I mentioned this in Raul's polishing thread, but for your first cut try a coarse cotton wheel (Optional) and black emery compound. The black compound it the most coarse and is good for initial cut. I start with the black, then go to Tripoli brown, and finish with White Rouge (white stick). I do a final hand buff with Simichrome and an old flannel shirt (I'm afraid my grunge rock days are over..).
Hope this helps!
(Edit: I re-posted the guide to polishing compounds here:)
Emery Cake: Contains an emery abrasive, providing a sharp, fast cutting action for removal of rust or scale from iron, steel, or other metals.
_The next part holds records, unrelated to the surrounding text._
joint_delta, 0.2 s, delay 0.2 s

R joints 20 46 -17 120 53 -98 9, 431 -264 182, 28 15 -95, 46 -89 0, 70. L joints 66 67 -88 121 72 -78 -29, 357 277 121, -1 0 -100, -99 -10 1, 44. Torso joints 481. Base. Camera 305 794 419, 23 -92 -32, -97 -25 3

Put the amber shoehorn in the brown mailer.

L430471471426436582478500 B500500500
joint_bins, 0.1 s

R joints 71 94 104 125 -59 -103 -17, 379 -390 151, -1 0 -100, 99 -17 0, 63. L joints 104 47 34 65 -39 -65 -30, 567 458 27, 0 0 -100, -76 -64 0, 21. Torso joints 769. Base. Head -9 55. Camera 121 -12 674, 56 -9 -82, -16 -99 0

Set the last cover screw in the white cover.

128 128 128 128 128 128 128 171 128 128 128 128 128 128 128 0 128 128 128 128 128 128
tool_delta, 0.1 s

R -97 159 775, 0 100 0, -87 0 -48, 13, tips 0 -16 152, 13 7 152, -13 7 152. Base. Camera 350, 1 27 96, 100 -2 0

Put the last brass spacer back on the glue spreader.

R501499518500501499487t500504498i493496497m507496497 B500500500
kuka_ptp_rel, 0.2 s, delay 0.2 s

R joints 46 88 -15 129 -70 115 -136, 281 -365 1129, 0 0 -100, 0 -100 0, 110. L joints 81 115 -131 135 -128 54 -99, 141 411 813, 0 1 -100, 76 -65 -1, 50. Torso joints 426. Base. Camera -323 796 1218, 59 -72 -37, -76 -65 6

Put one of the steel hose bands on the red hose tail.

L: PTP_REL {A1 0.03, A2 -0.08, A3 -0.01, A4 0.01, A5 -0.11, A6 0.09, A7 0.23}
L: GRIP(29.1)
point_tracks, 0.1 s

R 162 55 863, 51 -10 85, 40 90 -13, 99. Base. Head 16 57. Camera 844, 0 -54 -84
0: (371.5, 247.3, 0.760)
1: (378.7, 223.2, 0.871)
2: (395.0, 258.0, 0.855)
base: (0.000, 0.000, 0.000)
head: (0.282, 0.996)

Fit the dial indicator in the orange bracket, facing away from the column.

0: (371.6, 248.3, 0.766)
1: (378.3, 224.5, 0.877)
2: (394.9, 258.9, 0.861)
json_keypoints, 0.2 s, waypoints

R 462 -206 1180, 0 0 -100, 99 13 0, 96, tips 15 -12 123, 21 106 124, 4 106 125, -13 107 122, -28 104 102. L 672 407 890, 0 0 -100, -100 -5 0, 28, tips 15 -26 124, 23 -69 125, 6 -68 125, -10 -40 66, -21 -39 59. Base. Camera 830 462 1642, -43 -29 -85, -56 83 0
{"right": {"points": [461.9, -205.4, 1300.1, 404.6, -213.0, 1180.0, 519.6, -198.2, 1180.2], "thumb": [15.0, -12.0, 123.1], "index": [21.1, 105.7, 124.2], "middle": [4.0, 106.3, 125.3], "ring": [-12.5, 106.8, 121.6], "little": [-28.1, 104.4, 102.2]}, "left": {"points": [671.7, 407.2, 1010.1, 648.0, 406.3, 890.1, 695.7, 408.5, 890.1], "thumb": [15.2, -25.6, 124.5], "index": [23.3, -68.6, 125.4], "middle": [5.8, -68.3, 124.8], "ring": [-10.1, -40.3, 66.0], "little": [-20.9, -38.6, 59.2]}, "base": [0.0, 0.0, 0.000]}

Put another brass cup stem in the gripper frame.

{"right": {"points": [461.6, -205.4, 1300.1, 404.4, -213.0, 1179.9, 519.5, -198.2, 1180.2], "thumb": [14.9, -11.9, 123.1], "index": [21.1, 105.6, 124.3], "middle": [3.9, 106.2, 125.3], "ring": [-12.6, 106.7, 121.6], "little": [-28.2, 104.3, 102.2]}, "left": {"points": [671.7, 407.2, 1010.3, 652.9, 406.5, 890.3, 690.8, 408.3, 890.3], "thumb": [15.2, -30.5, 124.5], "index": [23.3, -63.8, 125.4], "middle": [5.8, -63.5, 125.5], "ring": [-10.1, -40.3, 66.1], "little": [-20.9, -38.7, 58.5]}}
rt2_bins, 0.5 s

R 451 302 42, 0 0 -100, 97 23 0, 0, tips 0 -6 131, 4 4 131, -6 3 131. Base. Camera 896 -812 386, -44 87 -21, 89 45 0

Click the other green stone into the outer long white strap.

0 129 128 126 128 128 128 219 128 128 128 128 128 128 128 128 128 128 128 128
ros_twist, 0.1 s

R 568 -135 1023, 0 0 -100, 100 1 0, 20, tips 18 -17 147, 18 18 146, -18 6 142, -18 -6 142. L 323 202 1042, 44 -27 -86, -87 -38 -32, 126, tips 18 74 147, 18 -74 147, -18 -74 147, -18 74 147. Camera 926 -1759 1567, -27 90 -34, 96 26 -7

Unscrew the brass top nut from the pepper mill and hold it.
Tripoli Brown: Brown compound for buffing aluminum, pewter, brass, copper, wood, bone, plastics, painted, and other soft surfaces.
Red Rouge: Red compound for initial buffing, cleaning for a bright luster on silver plated, gold, sterling and other precious metals.
White Rouge: White rouge buffing compound gives a bright, shiny luster to stainless steel, aluminum, iron, chrome and nickel surfaces.
Green Rouge: Green buffing compound for fine color buffing and light cleaning on all classes of metals. Produces a bright lustrous buffed surface.
Blue Rouge: Blue buffing compound for final high-luster color buffing on gold, silver, sterling, platinum, and other precious metals. Produces a bright, lustrous buffed surface.